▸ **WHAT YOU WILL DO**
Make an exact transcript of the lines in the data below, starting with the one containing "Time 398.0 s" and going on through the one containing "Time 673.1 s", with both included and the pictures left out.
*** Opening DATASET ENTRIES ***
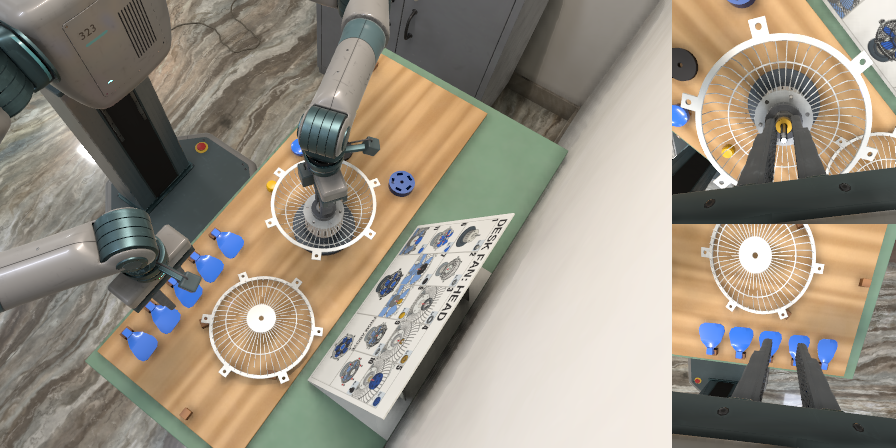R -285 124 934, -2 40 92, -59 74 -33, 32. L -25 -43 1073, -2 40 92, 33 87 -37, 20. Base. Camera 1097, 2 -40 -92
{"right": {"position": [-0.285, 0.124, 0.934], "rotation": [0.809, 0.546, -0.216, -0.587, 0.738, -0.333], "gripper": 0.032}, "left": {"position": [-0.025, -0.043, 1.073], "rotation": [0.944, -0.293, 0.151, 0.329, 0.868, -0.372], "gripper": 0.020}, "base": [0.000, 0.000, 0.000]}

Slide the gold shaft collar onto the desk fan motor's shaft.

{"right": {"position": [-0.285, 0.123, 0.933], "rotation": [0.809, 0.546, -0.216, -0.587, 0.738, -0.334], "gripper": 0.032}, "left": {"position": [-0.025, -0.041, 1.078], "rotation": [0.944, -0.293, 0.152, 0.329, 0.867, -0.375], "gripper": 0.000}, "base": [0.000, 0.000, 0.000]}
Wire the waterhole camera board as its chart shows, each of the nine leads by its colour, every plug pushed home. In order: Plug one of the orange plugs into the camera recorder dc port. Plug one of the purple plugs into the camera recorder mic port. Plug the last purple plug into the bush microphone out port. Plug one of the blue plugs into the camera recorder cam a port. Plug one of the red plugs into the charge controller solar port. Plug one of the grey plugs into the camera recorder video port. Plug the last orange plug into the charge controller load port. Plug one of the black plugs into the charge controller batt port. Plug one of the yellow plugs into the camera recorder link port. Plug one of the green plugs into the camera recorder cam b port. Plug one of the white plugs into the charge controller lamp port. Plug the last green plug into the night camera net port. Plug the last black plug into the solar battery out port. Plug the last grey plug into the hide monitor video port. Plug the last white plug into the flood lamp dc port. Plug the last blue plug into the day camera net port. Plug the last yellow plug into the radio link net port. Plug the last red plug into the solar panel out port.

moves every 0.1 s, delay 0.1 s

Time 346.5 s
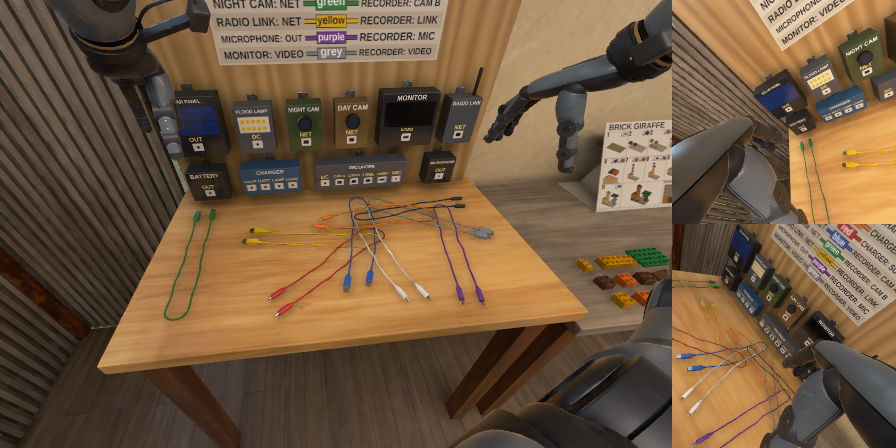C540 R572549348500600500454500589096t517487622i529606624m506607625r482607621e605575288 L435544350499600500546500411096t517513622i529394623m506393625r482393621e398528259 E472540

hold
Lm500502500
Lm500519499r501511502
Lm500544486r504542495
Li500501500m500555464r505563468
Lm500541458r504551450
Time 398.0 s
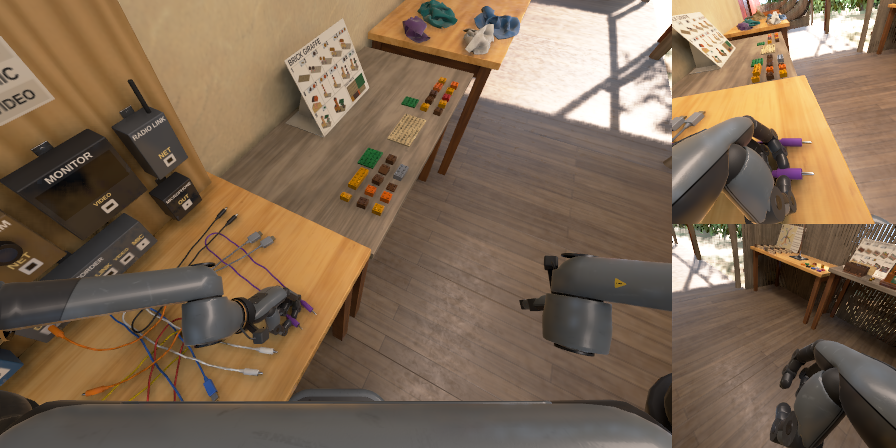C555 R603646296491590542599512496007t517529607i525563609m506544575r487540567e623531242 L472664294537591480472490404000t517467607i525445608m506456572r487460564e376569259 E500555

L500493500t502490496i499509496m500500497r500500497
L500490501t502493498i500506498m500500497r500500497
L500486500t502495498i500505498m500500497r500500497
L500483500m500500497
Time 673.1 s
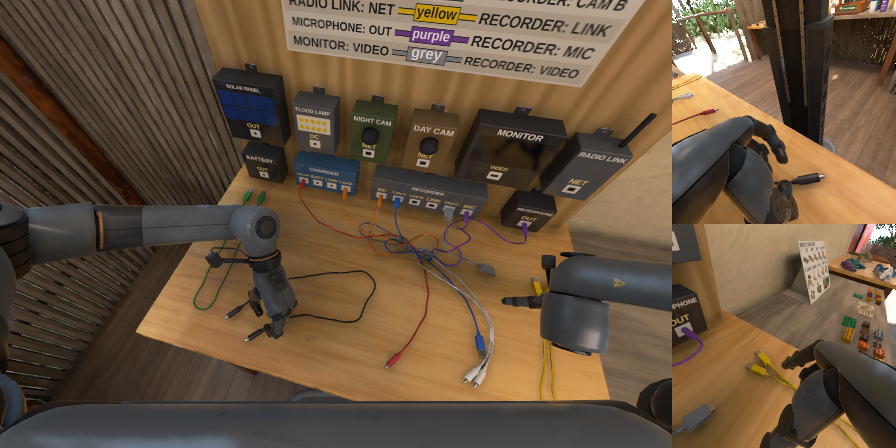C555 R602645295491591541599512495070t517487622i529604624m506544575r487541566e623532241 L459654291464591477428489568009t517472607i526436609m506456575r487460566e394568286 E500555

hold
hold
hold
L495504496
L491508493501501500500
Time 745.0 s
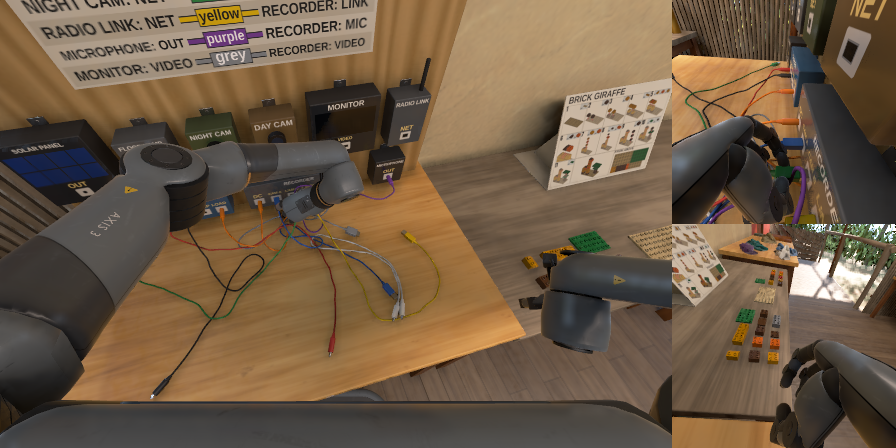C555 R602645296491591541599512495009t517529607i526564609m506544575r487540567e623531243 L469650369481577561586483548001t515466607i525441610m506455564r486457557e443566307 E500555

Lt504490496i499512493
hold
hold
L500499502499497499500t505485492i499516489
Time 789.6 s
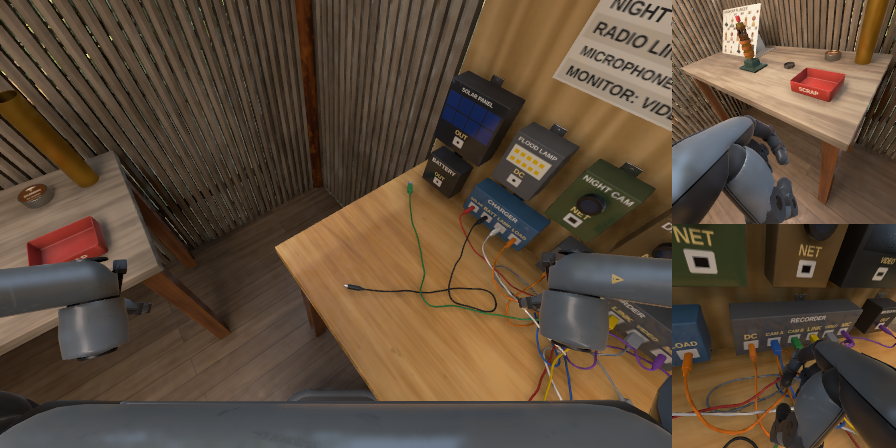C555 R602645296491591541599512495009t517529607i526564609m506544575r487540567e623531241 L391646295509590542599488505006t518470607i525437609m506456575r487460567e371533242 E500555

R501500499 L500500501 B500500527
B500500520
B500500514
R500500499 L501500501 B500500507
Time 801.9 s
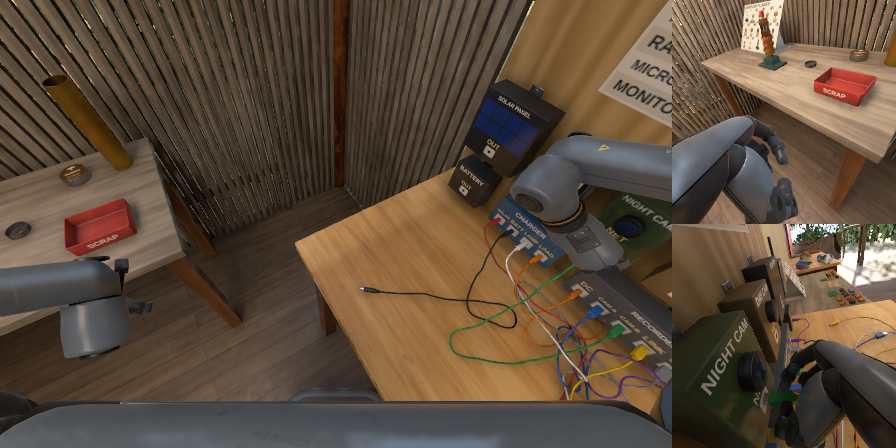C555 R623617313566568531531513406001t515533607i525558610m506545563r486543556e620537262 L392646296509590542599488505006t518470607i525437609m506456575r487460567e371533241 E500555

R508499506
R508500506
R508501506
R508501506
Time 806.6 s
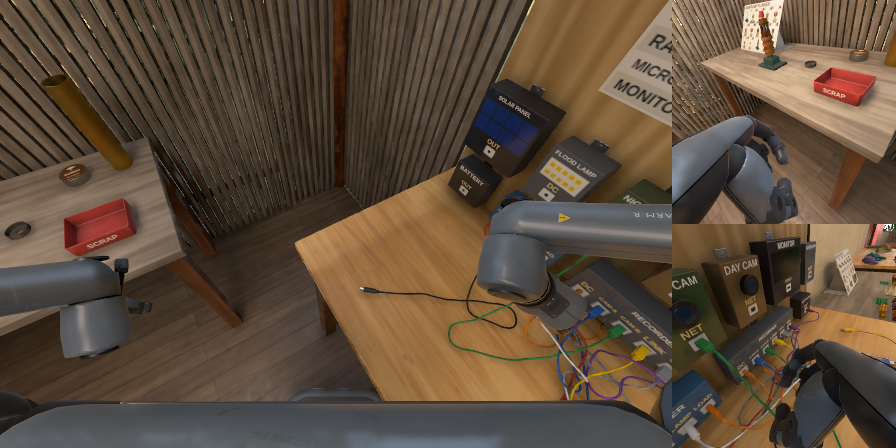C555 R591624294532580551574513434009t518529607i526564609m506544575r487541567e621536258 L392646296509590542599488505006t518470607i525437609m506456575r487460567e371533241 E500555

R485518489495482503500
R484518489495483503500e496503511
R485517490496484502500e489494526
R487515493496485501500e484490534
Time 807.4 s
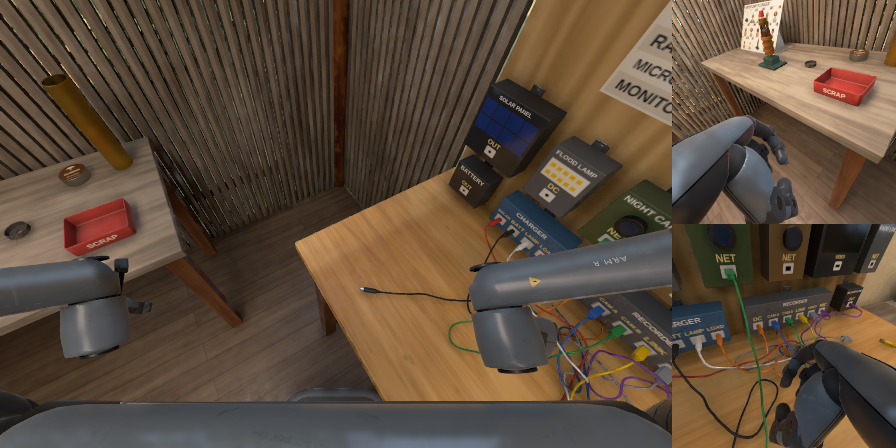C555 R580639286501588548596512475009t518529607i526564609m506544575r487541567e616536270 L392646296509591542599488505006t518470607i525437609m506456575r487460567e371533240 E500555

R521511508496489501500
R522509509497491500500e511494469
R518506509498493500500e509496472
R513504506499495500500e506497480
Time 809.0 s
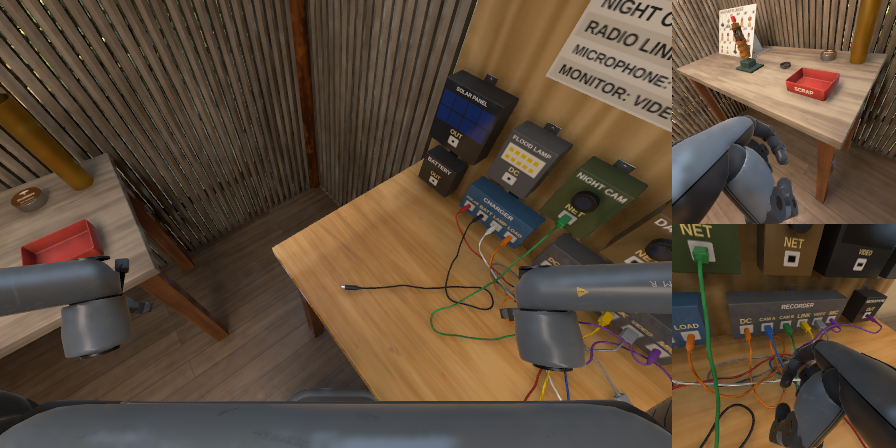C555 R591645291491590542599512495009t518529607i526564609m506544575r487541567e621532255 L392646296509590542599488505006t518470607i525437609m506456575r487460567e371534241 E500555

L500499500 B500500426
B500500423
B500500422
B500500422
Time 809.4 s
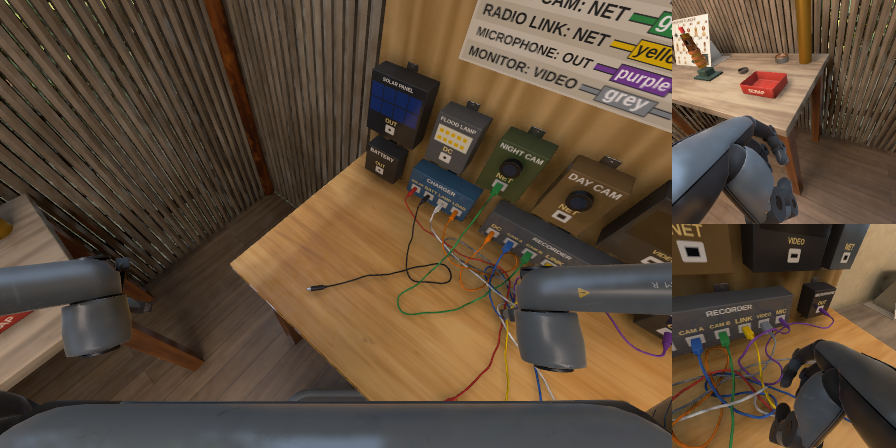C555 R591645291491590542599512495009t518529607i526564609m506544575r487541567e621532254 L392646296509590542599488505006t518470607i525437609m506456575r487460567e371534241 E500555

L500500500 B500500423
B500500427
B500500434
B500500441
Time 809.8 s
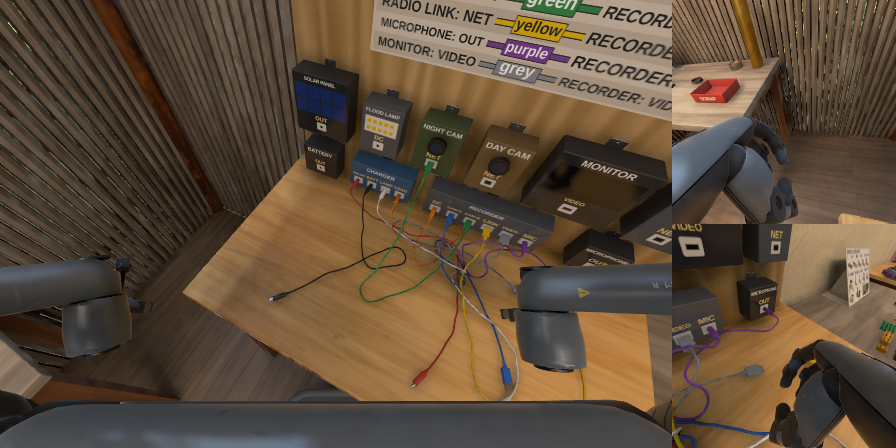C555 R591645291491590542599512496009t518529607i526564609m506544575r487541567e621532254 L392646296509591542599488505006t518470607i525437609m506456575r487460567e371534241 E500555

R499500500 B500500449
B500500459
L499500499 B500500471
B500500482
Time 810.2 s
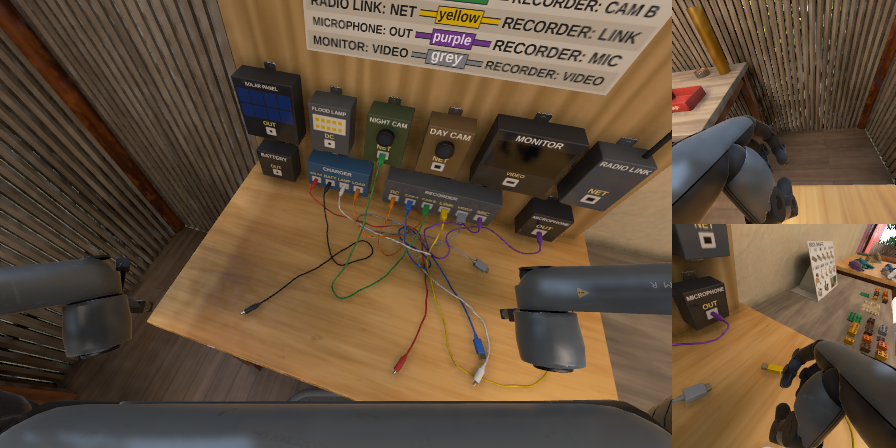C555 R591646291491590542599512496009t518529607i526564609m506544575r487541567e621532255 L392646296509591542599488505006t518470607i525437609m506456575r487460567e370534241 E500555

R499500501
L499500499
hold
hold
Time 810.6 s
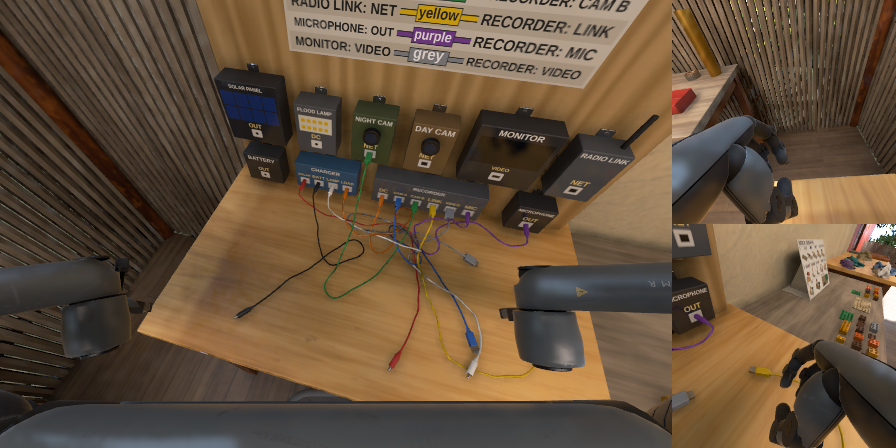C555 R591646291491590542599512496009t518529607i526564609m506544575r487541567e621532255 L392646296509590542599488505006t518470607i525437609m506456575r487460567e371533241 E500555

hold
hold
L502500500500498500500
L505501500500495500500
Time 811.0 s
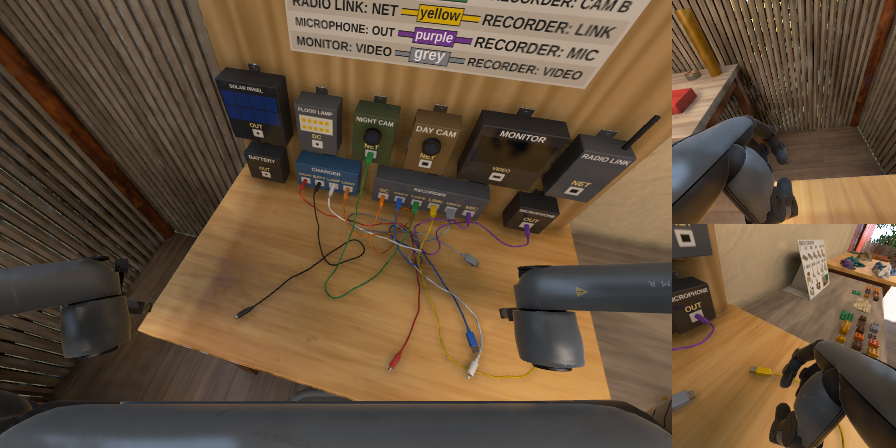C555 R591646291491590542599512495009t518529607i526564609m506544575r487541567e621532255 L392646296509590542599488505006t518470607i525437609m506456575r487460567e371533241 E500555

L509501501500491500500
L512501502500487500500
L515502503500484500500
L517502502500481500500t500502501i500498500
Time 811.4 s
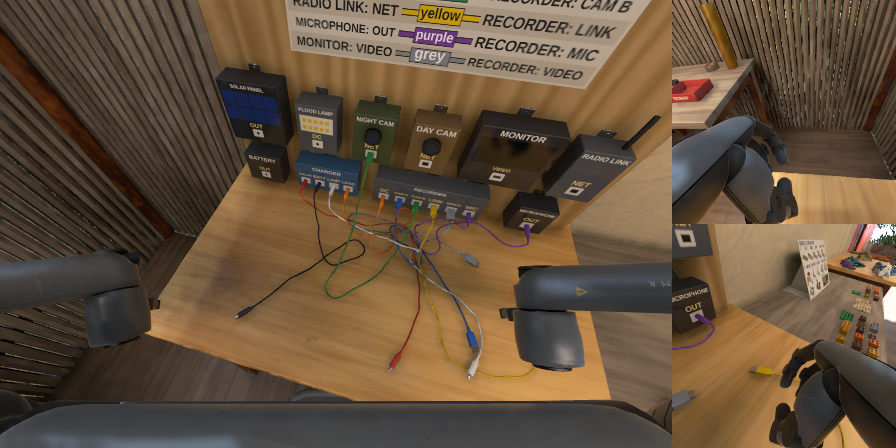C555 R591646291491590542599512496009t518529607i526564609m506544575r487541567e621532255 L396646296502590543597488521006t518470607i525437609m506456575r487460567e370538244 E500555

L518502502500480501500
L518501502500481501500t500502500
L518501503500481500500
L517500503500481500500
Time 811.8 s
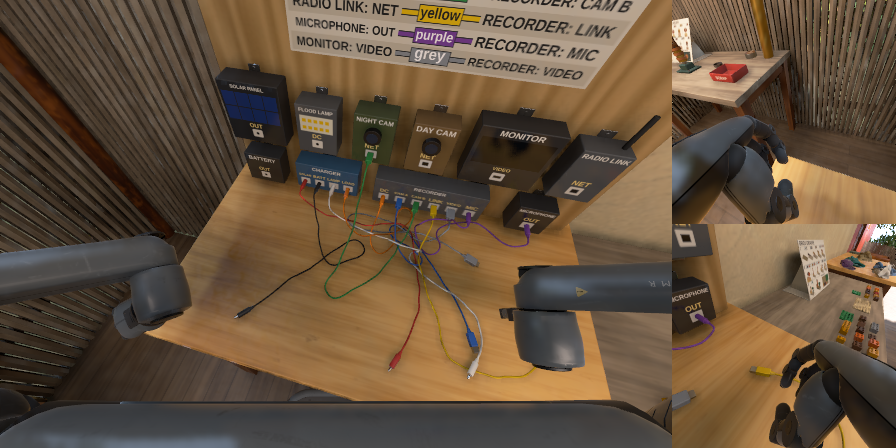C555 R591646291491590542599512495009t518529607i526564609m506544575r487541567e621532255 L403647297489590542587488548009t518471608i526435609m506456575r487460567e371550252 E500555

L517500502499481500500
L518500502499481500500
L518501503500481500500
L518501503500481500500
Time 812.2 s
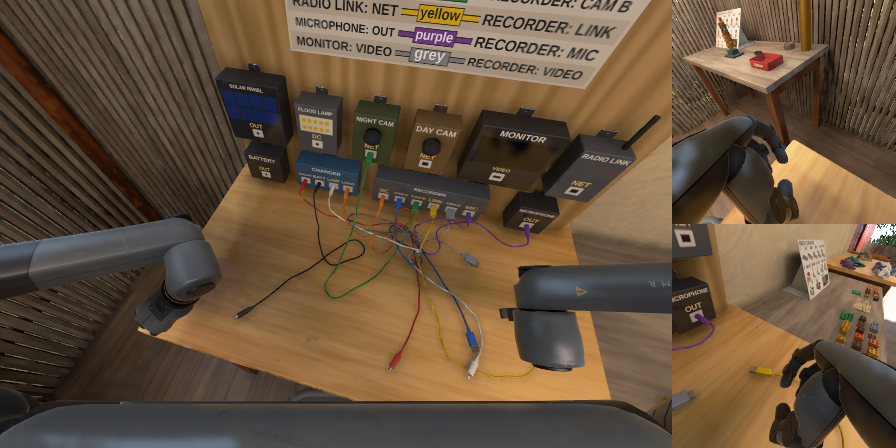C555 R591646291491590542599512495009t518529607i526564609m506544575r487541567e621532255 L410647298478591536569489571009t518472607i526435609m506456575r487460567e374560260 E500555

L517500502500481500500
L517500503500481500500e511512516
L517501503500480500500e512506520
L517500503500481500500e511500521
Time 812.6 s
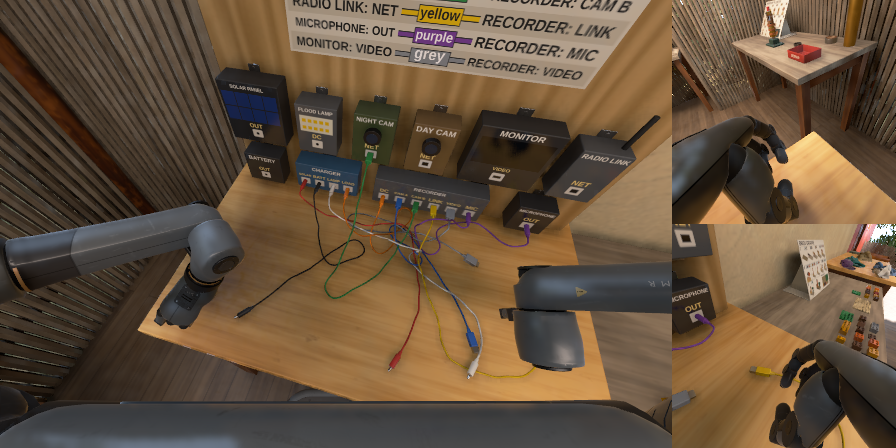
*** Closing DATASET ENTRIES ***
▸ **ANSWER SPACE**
Time 398.0 s
C555 R603646296491590542599512496007t517529607i525563609m506544575r487540567e623531242 L472664294537591480472490404000t517467607i525445608m506456572r487460564e376569259 E500555

L500493500t502490496i499509496m500500497r500500497
L500490501t502493498i500506498m500500497r500500497
L500486500t502495498i500505498m500500497r500500497
L500483500m500500497
Time 673.1 s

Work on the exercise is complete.